I feel pretty confident that I just wasn’t smart enough to really understand whole swaths of this book. Something something the scale of organisms determines how they perceive time’s movement? I think? After reading Einstein’s biography and re-familiarizing myself with his theories of relativity, I think I understood more of the ideas in this book, but it was touch and go for at least 30% of the content. I’d love to discuss this book with someone that’s far better at physics than me to see if I even understood the big points correctly.

★★★☆☆ The Last Pirate of New York

This book won’t redefine how you perceive the world or shake the foundations of your reality, but it’s a damn good book filled with interesting historical details about the city that never sleeps.

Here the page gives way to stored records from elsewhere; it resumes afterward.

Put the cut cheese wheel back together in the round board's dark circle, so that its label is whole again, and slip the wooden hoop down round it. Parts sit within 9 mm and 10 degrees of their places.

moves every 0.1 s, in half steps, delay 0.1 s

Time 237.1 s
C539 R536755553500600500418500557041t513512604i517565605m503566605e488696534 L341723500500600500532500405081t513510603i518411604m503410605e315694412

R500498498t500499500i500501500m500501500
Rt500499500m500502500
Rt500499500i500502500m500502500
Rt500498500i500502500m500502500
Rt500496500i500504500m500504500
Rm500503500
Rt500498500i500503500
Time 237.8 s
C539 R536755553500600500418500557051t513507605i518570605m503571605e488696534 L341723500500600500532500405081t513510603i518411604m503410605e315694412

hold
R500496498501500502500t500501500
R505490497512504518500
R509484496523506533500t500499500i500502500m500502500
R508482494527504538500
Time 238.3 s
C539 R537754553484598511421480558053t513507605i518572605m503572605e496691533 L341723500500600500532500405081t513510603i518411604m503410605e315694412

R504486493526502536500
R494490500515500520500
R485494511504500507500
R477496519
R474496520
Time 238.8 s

I learned about the origins of the word “Shanhai’d,” I learned a lot about how murder investigations were run decades before forensic techniques were discovered, and how worldly the past really was. But again, it’s just a great story.

★★★☆☆ Einstein: His Life and Universe

Maybe it’s a bit unfair for me to rate this a 3/5. I knew it couldn’t be a 5-star review because I was already so familiar with Einstein’s achievements and contributions to science. But I felt that I just didn’t know as much as I should about the details of how he came about those achievements. The story of his life is more interesting than I expected and Isaacson does a good job of retelling his major life events with a balanced hand. I think he underplayed how hurtful he was to those directly around him, but I’m just intrinsically judgmental about infidelity.